An easier way to observe the phase difference is through the use of a polar plot, called the phasor diagram. Note that a sinusoidal function can be represented by components of a vector, the \(x\)-component for cosine and the \(y\)-component for the sine. To compare two sinusoidal functions in their vector representations, first you must convert all the sines and cosines to either all sines or all cosines. In our present study we will convert them all into cosines. Then, the \(x\)-component of these vectors will contain the physical information. In Figure 40.36, the vector diagram of \(A \cos(\omega t)\) is shown by an arrow pointed in the counterclockwise direction at an angle \(\omega t\) from the positive \(x\)-axis.

Figure 40.36. The function \(A cos (\omega t)\) represented as the \(x\)-component of a vector in a phasor diagram.

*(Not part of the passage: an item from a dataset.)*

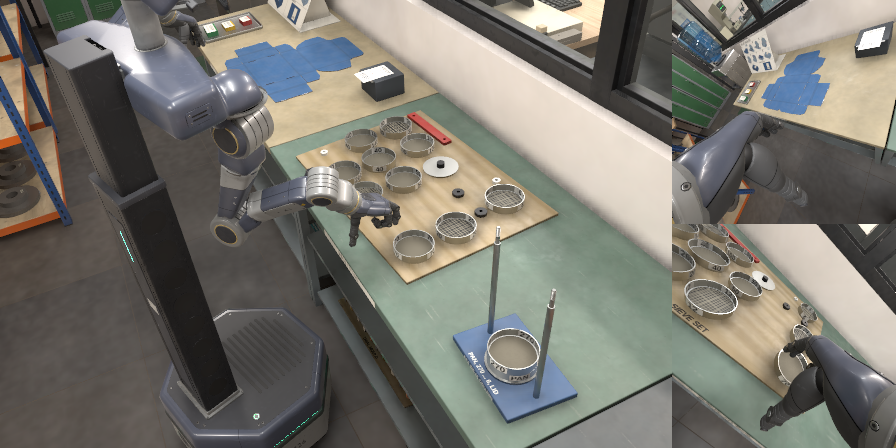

The fictitious vector for representing a cosine or a sine function in this way is called a phasor.

The vector rotates counterclockwise in time in keeping with the argument \(\omega t\) of cosine. The vector is called a phasor. When phasors corresponding to the driving EMF and the steady state voltage across the capacitor are plotted in the same diagram, the two phasors point in different directions, although both rotate at the same rate. If angle \(\phi \gt 0\text{,}\) then the phasor for \(V_S\) is said to be ahead of the phasor for \(V\text{,}\) while the opposite is the case when \(\phi \lt 0\text{.}\) In Figure 40.37, you can examine a situation in which phasor \(V_S\) is ahead of phasor V.

Figure 40.37. Phasor diagram of two phasors drawn on the same diagram for comparing the phases of two cosine or sine functions. Here the phasor of the driving EMF \(V\) represents the function \(V_0\cos(\omega t)\) and the phasor for \(V_S\) represents the function \(V_0\cos(\omega t + \phi)\) for a positive \(\phi\text{.}\)

Subsection 40.4.2 Dependence of Phase on the Driving Frequency

We have discussed above how the peak capacitor voltage \(V_{0C}\) in a series RLC-circuit driven by a sinusoidal EMF depends on the driving frequency. We found that there is a particular frequency when the resonance of \(V_C(t)\) takes place in the circuit. The phase difference of \(V_C(t)\) from the driving EMF \(V(t)\) also depends on the driving frequency which we rewrite here.

\begin{equation} \tan(\phi) = \frac{1}{\omega\tau_C} - \omega\tau_L,\tag{40.42} \end{equation}

where \(\tau_C = RC\) and \(\tau_L = L/R\text{.}\) This dependence is shown in Figure 40.38 for \(L\) = 1 H, \(C\) = 1 F, and \(R = \frac{1}{2}\Omega\text{,}\) \(\frac{1}{5}\Omega\text{,}\) and \(\frac{1}{20}\Omega\) corresponding to Q-factors, \(Q\) = 2, 5, and 20 respectively.

Figure 40.38. Phase angle changes sign at the resonance. The sharpness of transition depends on the \(Q\)-factor of the oscillator as shown in another figure.

The plot of \(\phi\) shows a transition from \(+\pi /2\) at low frequencies to \(-\phi /2\) for high frequencies as the frequency is varied across the resonance frequency. The transition is also sharper for a circuit with a higher Q-factor. The phase \(\phi\) goes through zero at the natural frequency, i.e. when \(\omega = \omega_0\) as shown in the figure.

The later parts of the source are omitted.